まずいのはパン? 被災者に聞いた食べにくいものランキング




大人気の缶パン 現場の声は・・

阪神・淡路大震災の際に救援物資としてパン2000個が被災地に届けられたのですが、その中のパンの一部が食べる前に傷んでしまい、食べられないという事が起きました。

その事件をきっかけに、栃木県のベーカリー「パン・アキモト」が長期保存が可能でおいしいパンを作ることは出来ないかと、 試行錯誤して生まれたのがパンの缶詰です。

そして今では、非常食といったらパンの缶詰が思い浮かぶほどになり、味もイチゴ・オレンジ・チョコ・バニラ・ミルクなど バラエティに富んでいます。

そんな大人気のパンなのですが、被災者の目から見てみると意外な事がわかります。

↓こちらは新潟中越地震の際にとられた、震災から3日の間に食べにくかったもの、というアンケート結果なのですが、

食べにくいと感じたもの 主な理由
パン 39.7 飲みにくくてパサつく
おにぎり 17.5 冷たくて固い
3 ビスケット・クラッカー 6.3 飲み込みにくい
4 ラーメン 4.8 スープがつめたい
5 乾パン 4.8 口の中がベタつく
6 ごはん 3.2 味がしない
7 アルファ化米 3.2 味が好みではない
8 汁もの 3.2 こぼしてしまった
9 その他 17.5

このようにパンが圧倒的に食べづらいと言われています。

理由には「飲み込みにくい」事が上げられており決してパンが「まずい」と言うわけではなさそうで、これが「まずいもの」ランキングでしたら決して1位になるような事はないでしょう。おそらく問題は、震災直後で 水を節約しなければいけない状況だということです。

パンにかぎらず、ビスケットなど乾燥した食べ物は飲み物が十分にあって始めて、しっかりと美味しさを味わえます。いくら美味しいビスケットでも、飲み物なしの状態で食べ続ければ美味しさは苦痛に変わってしまいます。

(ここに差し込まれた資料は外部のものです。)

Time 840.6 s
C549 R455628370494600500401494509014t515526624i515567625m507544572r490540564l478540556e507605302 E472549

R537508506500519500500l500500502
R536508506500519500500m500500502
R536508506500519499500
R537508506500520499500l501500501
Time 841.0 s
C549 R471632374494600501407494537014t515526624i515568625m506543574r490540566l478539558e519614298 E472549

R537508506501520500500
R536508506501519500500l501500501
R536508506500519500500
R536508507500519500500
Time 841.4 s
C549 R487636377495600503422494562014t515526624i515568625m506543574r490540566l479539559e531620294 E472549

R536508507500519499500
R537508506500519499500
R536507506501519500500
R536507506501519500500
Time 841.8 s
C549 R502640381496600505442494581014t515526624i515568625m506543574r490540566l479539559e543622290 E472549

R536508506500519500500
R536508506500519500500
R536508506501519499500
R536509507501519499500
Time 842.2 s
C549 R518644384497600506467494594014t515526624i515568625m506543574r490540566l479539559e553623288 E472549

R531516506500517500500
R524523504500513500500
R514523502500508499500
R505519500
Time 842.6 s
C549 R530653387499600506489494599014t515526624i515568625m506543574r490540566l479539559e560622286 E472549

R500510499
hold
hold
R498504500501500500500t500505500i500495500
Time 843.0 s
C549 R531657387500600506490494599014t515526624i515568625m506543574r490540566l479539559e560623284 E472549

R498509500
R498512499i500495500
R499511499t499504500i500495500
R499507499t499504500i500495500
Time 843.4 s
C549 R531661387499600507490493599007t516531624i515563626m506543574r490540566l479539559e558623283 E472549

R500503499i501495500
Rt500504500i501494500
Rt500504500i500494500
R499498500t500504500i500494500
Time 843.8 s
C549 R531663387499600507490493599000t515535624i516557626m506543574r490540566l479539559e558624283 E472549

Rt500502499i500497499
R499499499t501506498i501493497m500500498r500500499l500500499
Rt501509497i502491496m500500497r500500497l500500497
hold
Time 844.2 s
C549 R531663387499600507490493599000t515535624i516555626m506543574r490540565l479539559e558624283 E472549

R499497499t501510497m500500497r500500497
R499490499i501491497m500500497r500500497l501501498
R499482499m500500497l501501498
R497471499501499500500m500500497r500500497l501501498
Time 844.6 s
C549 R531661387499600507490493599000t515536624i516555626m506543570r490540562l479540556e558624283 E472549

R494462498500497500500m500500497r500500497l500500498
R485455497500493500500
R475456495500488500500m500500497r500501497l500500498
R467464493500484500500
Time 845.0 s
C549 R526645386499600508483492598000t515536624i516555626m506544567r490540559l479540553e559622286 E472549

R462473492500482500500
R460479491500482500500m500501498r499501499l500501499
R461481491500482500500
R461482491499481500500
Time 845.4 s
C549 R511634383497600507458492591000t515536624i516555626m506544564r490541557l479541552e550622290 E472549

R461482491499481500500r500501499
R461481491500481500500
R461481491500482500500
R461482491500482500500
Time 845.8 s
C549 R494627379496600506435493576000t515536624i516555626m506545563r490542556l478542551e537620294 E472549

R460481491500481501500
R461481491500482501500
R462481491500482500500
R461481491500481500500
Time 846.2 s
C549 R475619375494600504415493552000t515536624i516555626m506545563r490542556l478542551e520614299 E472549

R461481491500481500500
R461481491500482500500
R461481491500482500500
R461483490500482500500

震災直後は大変水が貴重になりますので、ガバガバと飲むわけにもいきません。水なしで、または水を節約しながら食べるパンは、水分の多いご飯などに比べてより不快感を伴うはずです。その事が、このアンケート結果につながったのだと思います。

 



 

パンの缶詰を買い込むなら水を多めに!

普段お米よりパン派の方は、非常食もパンの缶詰などを中心に揃えてしまいがちです。

自分が美味しいと思えるものが非常時にも食べられることは安心にもつながり、とても大事なことですが、非常食の主食をパンを中心にそろえる場合には水を必要とされている備蓄量よりも多く買い込むことを心がけましょう。そうしないと、せっかくの美味しいパンも台無しになってしまいます。

今度は逆の震災から3日の間で食べてよかったもののランキングを紹介したいと思います。

食べてよかったもの
ない 14.1
2 汁もの 13.5
3 おにぎり 12.9
4 缶詰 12.9
5 ラーメン 6.5
6 パン 4.1
7 めんるい(うどん・そば) 3.5
8 雑炊 2.4
9 くだもの 2.4
10 その他 27.7

「ない」が1位になってしまうのは、被災直後は食欲が沸かなかったという人が大勢いることからです。食事が満足に喉を通らない状況であったり、ごはんをゆっくりと味わう余裕もない状態で、災害の中心地にいる方達がいかに困難な状況かがわかります。

食欲が沸かないことは仕方がありませんが、しっかりと食べて体調を崩さないことがとても重要になってきます。そこで非常食を備蓄する上で大事になるのが、食欲不振になるような困難な状況でも食べたいと思うようなものを準備することです。

昨今は本当にたくさんの非常食が出回っていますので、きっと自分好みのものもきっと見つかるはずです。食べ物があればなんでも良いとは思わず、余裕があれば自分好みの食材を選んでストックして行きましょう。